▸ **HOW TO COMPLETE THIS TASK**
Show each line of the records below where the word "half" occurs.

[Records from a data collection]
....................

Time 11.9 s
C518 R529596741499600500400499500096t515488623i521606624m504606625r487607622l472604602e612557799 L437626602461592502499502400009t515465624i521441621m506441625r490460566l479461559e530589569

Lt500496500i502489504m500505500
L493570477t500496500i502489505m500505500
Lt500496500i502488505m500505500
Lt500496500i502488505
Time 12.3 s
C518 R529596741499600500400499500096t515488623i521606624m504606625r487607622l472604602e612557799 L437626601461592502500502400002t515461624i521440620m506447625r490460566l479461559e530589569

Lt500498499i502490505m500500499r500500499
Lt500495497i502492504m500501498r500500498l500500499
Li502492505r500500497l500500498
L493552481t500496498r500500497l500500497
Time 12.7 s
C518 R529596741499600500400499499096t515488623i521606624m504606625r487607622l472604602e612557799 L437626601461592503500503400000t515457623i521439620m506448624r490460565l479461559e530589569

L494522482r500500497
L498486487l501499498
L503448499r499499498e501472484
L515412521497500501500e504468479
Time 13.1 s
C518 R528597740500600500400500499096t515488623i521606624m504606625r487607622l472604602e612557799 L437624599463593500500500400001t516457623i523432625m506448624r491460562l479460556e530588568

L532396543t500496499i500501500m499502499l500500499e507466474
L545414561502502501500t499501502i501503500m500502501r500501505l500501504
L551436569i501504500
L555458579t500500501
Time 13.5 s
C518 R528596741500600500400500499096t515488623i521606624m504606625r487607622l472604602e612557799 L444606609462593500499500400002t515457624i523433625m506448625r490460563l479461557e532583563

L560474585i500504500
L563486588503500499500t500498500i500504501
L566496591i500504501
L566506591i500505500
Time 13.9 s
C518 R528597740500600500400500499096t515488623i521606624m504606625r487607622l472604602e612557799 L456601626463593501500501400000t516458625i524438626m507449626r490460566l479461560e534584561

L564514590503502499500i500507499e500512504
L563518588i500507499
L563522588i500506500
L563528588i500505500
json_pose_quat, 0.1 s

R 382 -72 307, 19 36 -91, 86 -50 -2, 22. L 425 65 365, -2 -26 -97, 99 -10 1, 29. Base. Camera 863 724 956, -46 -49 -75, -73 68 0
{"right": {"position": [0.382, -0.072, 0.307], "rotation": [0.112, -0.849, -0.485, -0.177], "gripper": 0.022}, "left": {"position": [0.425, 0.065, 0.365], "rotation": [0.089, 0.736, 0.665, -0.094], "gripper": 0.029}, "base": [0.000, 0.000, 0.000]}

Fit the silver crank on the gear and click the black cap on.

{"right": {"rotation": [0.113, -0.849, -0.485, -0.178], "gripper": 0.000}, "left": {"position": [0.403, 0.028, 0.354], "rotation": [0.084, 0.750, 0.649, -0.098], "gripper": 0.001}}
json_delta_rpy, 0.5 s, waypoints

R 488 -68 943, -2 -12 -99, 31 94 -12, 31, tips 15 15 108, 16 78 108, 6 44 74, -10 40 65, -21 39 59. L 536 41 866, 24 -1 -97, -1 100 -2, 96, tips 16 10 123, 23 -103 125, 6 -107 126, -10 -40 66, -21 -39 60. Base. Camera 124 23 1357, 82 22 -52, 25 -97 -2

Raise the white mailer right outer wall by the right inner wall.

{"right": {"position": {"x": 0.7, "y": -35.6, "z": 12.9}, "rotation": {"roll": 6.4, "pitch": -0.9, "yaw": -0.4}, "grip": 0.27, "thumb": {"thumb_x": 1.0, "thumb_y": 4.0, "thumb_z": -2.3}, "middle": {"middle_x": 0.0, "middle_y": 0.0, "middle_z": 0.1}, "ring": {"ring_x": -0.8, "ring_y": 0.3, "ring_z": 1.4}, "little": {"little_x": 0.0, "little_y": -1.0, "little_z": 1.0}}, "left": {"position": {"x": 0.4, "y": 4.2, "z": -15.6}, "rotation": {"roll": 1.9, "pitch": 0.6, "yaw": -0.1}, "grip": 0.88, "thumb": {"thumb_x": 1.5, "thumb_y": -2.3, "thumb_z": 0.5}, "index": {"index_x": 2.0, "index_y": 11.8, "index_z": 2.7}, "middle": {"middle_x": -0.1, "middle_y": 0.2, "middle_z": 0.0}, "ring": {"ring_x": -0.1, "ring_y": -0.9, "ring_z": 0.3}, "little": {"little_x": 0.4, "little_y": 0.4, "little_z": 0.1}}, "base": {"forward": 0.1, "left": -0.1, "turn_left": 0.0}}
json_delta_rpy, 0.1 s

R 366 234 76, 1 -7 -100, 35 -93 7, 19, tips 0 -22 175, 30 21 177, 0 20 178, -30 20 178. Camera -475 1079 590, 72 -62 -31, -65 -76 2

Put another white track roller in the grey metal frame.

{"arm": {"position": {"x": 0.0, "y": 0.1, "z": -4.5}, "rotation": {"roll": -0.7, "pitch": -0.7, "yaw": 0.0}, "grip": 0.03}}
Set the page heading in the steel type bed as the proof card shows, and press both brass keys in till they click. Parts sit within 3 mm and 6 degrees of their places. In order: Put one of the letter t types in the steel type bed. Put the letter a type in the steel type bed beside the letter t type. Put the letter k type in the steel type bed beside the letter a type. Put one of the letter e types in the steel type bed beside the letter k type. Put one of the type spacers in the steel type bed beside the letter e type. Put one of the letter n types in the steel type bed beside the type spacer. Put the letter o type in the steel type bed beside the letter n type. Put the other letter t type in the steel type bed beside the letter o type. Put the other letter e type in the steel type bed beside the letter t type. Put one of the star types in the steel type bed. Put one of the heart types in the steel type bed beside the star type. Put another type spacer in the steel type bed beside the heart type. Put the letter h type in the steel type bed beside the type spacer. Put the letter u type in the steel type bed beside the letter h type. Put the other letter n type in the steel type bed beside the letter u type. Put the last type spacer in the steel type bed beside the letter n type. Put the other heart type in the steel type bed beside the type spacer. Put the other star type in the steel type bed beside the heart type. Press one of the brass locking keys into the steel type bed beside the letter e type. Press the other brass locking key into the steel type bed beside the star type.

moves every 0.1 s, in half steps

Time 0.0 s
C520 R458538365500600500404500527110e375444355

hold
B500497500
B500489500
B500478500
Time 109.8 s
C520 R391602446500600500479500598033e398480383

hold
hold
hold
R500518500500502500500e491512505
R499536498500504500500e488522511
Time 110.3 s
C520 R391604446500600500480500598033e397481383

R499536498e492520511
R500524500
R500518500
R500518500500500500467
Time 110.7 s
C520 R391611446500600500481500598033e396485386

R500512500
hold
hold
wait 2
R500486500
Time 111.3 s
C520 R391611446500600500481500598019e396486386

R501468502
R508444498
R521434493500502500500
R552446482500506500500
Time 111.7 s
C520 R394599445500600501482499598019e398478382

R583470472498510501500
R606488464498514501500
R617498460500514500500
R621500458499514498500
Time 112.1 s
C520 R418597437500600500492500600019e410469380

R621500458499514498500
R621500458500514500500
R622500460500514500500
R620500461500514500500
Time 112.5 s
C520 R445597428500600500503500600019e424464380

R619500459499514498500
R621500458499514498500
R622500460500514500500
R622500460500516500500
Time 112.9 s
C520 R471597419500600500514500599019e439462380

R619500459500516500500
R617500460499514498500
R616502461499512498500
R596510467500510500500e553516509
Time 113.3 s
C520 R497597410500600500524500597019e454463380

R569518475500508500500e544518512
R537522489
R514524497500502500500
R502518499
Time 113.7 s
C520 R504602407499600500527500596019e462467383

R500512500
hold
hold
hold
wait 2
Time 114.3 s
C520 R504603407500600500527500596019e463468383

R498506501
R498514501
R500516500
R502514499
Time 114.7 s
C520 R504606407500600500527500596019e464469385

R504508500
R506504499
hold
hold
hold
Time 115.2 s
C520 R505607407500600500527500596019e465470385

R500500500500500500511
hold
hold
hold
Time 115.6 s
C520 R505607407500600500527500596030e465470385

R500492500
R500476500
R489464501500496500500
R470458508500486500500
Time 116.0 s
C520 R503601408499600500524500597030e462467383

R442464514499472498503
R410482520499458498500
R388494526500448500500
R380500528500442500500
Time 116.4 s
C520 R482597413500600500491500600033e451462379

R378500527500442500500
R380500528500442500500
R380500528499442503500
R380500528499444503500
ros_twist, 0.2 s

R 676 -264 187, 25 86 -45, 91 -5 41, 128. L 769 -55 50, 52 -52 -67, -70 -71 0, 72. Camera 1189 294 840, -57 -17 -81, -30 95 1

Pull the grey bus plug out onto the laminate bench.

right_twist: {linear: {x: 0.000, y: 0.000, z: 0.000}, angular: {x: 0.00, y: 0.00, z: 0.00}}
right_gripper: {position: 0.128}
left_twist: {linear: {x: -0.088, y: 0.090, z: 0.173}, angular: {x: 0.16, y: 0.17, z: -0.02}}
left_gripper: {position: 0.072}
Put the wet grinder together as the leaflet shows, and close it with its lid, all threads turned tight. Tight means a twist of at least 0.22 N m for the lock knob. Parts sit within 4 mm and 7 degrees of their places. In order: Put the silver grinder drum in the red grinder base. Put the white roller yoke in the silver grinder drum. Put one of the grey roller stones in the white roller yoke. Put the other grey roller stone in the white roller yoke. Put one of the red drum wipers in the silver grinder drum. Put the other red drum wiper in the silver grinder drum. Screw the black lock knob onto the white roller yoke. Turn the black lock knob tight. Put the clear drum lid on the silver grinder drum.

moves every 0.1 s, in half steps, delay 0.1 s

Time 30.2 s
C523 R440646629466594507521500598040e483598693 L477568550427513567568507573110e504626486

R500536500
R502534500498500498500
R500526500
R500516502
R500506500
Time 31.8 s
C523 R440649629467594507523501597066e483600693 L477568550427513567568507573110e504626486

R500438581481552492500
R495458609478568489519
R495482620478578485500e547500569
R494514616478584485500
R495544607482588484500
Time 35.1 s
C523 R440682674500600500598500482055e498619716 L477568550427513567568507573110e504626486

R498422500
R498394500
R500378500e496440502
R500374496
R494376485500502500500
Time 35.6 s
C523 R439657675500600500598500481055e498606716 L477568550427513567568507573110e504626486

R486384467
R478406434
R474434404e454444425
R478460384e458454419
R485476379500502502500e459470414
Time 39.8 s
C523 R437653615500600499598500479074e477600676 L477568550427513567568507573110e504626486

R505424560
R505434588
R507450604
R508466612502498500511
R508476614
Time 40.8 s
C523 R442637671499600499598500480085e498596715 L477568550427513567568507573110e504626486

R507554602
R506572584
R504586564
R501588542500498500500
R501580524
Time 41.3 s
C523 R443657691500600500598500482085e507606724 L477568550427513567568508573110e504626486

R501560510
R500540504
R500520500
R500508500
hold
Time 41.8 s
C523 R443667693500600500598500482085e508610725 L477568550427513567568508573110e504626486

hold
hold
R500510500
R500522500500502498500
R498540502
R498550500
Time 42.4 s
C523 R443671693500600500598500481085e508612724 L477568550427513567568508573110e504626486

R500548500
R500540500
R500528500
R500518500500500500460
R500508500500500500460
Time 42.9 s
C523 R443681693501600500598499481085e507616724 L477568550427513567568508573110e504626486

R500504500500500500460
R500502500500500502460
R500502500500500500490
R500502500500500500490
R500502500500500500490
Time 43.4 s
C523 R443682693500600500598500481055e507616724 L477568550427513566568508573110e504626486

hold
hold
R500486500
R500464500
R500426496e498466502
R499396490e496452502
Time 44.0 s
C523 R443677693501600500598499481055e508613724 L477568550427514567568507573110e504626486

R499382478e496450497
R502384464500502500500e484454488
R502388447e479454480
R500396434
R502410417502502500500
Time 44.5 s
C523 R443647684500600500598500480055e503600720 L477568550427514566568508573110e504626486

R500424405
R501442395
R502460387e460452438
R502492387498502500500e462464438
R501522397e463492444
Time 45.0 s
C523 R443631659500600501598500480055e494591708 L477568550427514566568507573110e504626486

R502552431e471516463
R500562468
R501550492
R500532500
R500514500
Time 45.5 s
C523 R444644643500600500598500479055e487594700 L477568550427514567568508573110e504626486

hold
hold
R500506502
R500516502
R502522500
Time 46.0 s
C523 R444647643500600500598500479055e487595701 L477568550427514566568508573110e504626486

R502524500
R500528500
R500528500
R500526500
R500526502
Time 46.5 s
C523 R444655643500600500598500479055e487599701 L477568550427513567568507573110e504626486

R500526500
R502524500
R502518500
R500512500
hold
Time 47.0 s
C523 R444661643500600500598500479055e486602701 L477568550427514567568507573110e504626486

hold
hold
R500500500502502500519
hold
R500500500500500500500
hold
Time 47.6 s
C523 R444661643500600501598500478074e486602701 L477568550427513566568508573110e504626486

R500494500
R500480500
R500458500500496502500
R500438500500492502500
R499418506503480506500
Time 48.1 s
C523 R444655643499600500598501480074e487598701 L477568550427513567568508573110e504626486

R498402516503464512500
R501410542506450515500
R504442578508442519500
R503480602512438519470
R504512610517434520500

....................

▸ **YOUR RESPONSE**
moves every 0.1 s, in half steps
moves every 0.1 s, in half steps, delay 0.1 s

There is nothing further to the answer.